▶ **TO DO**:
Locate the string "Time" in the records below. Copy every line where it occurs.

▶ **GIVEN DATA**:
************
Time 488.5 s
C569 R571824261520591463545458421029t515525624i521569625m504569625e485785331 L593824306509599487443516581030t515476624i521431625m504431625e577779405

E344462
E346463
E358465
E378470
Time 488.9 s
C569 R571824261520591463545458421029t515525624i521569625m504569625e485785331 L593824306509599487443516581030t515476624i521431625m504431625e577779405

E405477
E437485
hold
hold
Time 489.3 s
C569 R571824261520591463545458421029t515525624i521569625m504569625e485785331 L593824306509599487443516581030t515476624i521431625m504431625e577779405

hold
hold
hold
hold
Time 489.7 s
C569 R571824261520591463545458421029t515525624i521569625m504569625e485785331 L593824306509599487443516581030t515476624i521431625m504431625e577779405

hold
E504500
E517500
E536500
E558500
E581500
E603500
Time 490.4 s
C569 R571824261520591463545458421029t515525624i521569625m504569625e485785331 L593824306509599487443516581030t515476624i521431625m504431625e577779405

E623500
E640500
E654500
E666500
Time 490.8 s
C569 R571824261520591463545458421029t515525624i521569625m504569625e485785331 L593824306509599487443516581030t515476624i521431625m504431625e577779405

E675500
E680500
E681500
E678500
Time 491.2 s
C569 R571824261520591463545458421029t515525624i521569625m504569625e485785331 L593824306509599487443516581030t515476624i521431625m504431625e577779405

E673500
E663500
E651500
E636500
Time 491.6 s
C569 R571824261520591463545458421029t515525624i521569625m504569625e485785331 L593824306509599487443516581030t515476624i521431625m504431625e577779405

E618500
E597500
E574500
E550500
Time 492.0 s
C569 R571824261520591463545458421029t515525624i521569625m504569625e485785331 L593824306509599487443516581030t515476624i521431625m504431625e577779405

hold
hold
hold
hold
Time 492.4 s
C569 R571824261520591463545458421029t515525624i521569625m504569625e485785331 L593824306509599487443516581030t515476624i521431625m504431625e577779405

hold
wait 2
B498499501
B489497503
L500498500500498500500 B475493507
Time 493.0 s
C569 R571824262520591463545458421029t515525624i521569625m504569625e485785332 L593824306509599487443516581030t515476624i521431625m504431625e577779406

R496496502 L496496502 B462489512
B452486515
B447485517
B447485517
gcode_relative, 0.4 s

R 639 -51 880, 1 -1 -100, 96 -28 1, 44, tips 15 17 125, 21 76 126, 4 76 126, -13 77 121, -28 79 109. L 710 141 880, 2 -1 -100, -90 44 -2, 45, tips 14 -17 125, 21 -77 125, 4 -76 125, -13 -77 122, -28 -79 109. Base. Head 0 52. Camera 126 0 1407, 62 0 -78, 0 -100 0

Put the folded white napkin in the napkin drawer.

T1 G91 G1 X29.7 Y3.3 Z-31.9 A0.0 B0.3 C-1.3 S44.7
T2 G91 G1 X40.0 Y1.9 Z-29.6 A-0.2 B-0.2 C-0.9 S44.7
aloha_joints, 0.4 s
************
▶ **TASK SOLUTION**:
Time 488.5 s
Time 488.9 s
Time 489.3 s
Time 489.7 s
Time 490.4 s
Time 490.8 s
Time 491.2 s
Time 491.6 s
Time 492.0 s
Time 492.4 s
Time 493.0 s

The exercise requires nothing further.